I recently attended the Full-Stack Deep Learning Bootcamp in the UC Berkeley campus, which is a wonderful course that teaches full-stack production deep learning. One of the lectures delivered by Sergey Karayev provided nice coverage of data management. In this blog post, I would like to share the 5 concepts in managing data to ensure their eventual quality as inputs for your machine learning models.
1 — Data Sources
So where do the training data come from? Most deep learning applications require lots of labeled data (with exceptions in domains such as reinforcement learning, GANs, and “semi-supervised” learning. There are publicly available datasets that can serve as a starting point, but there is no competitive advantage of doing so.
Most companies usually spend a lot of money and time to label their own data (which will be covered below). Alternatively, there are 2 other approaches that have proven to be effective: self-supervised learning and data augmentation.
Self-supervised learning is a relatively recent learning technique where the training data is autonomously (or automatically) labeled. It is still supervised learning, but the datasets do not need to be manually labeled by a human, but they can e.g. be labeled by finding and exploiting the relations (or correlations) between different input signals (that is, input coming from different sensor modalities).
A natural advantage and consequence of self-supervised learning are that it can more easily (with respect to e.g. supervised learning) be performed in an online fashion (given that data can be gathered and labeled without human intervention), where models can be updated or trained completely from scratch. Therefore, self-supervised learning should also be well suited for changing environments, data and, in general, situations.
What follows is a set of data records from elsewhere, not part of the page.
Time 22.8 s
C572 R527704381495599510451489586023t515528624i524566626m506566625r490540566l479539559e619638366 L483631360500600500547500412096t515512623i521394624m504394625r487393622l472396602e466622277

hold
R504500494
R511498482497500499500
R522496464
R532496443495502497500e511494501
For example, we might rotate images at random and train a model to predict how each input image is rotated. The rotation prediction task is made-up, so the actual accuracy is unimportant, like how we treat auxiliary tasks. But we expect the model to learn high-quality latent variables for real-world tasks, such as constructing an object recognition classifier with very few labeled samples.
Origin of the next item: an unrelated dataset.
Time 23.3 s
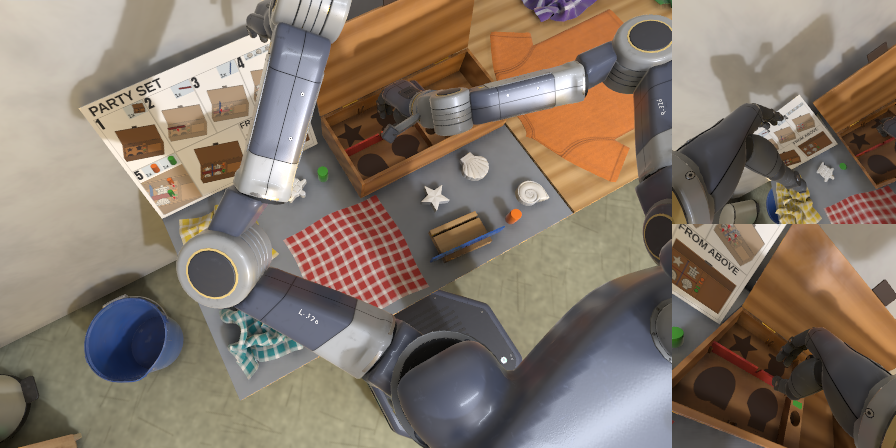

If you’re interested in learning more about self-supervised learning, check out this comprehensive post from Lillian Weng.
Recent advances in deep learning models have been largely attributed to the quantity and diversity of data gathered in recent years. Data augmentation is a strategy that enables practitioners to significantly increase the diversity of data available for training models, without actually collecting new data. Data augmentation techniques such as cropping, padding, and horizontal flipping are commonly used to train large neural networks. In fact, they are mostly required for training computer vision models. Both Keras and fast.ai provide functions that do this.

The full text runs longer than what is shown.